Everyone makes their own calculations on these matters, of course, though I believe most of them are somewhat too eager to jump into the water now rather than supporting work on a pool that actually meets the minimal standards of usefulness. Being more skeptical than you feel you should be and more of a late adopter than you would like to be has many benefits.

Tomorrow's Anti-Aging Therapy, Available Today

For people who have a few hundred thousand dollars to spend and are willing to take on the risks of an "early adopter" and travel to South America, options are now becoming available that were inconceivable just a few years ago. This is a new vision for combining research with treatment, for treating diseases that have no proven therapies, and for aging itself.

You only have to read Time Magazine to notice that this is the year anti-aging medicine is coming of age. Promising life extension technologies are being debuted, with potential for preventing many diseases at once, adding decades to the human life span, and restoring youthful function to an aging body. These include telomerase therapies, stem cell therapies, epigenetic reprogramming, removal of senescent cells, plasma transfer, and hormonal therapies inspired by gene expression changes between young and old.

Inevitably, this has brought a surge in the number of companies eager to jump the gun and offer treatments to consumers based on early lab research, before the technology has proved safe and effective in humans. In an age of wildcat capitalism, we are well-advised to approach all claims with a skeptical eye, and assume that hucksterism is rampant. Anyone who considers signing on with a new company that is offering a promising but unproven anti-aging technology had best start with a foundation of second opinions and broad considerations of risk and rewards.

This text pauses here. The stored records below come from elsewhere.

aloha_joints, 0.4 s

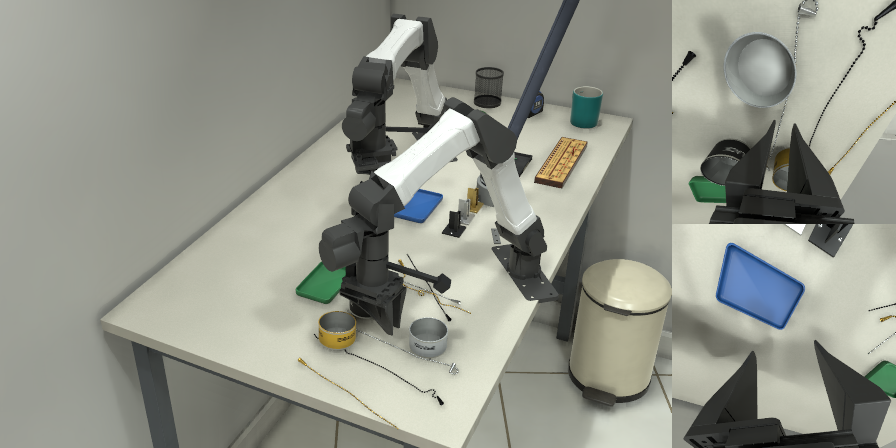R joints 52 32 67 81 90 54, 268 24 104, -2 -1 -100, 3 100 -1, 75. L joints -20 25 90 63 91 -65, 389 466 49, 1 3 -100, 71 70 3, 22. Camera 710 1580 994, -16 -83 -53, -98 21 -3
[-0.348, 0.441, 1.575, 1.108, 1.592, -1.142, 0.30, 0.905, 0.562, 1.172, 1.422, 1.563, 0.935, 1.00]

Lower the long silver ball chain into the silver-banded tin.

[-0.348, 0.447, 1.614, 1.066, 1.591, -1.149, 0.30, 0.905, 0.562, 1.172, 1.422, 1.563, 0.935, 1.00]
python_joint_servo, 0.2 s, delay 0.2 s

But I stop short of saying, "stay away". The field is too important, with too much at stake for us individually and as a human community, to sit on the sidelines, to wait for the research to be sorted out. Political control of medical research has protected us imperfectly, and has held back life-saving treatments, sometimes for decades. The system serves pharmaceutical profits more effectively than the public of medical consumers. Too often, the treatments that are approved are not those that offer the best risk/reward ratio, but those that are patentable and owned by someone who can afford to invest hundreds of millions of dollars in scientific advocacy.

The standard path to regulatory approval respects individual human life, and is "conservative" in the Hippocratic sense of "first do no harm". But it is far from the most effective way to move science forward, and probably is not the most efficient way to save the most lives, even in the short run. Many libertarians, anti-aging enthusiasts and ordinary citizens who find themselves with a condition for which there is currently no effective medical treatment want the freedom to participate in experimental medicine, and experimental medicine certainly wants to try to help them and to learn from successes and failures.

For people who see their options for an active and creative life being closed by age-related disabilities, for people who are willing to take personal risks to help move the science forward, for people who are bold and adventure-seeking, the choice to try experimental anti-aging technologies can be a rational decision.